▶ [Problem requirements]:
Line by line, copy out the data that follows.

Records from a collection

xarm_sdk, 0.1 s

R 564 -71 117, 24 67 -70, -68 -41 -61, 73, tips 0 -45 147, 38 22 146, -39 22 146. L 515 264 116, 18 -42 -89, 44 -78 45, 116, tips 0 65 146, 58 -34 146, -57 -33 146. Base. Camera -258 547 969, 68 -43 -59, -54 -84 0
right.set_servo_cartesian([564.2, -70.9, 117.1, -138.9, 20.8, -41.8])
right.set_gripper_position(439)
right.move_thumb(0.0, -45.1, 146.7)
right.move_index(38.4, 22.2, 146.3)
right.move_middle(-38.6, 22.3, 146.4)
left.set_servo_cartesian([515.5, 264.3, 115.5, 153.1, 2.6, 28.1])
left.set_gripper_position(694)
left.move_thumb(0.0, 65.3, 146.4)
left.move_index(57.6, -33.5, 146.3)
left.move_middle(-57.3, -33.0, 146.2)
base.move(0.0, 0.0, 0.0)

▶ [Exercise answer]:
xarm_sdk, 0.1 s

R 564 -71 117, 24 67 -70, -68 -41 -61, 73, tips 0 -45 147, 38 22 146, -39 22 146. L 515 264 116, 18 -42 -89, 44 -78 45, 116, tips 0 65 146, 58 -34 146, -57 -33 146. Base. Camera -258 547 969, 68 -43 -59, -54 -84 0
right.set_servo_cartesian([564.2, -70.9, 117.1, -138.9, 20.8, -41.8])
right.set_gripper_position(439)
right.move_thumb(0.0, -45.1, 146.7)
right.move_index(38.4, 22.2, 146.3)
right.move_middle(-38.6, 22.3, 146.4)
left.set_servo_cartesian([515.5, 264.3, 115.5, 153.1, 2.6, 28.1])
left.set_gripper_position(694)
left.move_thumb(0.0, 65.3, 146.4)
left.move_index(57.6, -33.5, 146.3)
left.move_middle(-57.3, -33.0, 146.2)
base.move(0.0, 0.0, 0.0)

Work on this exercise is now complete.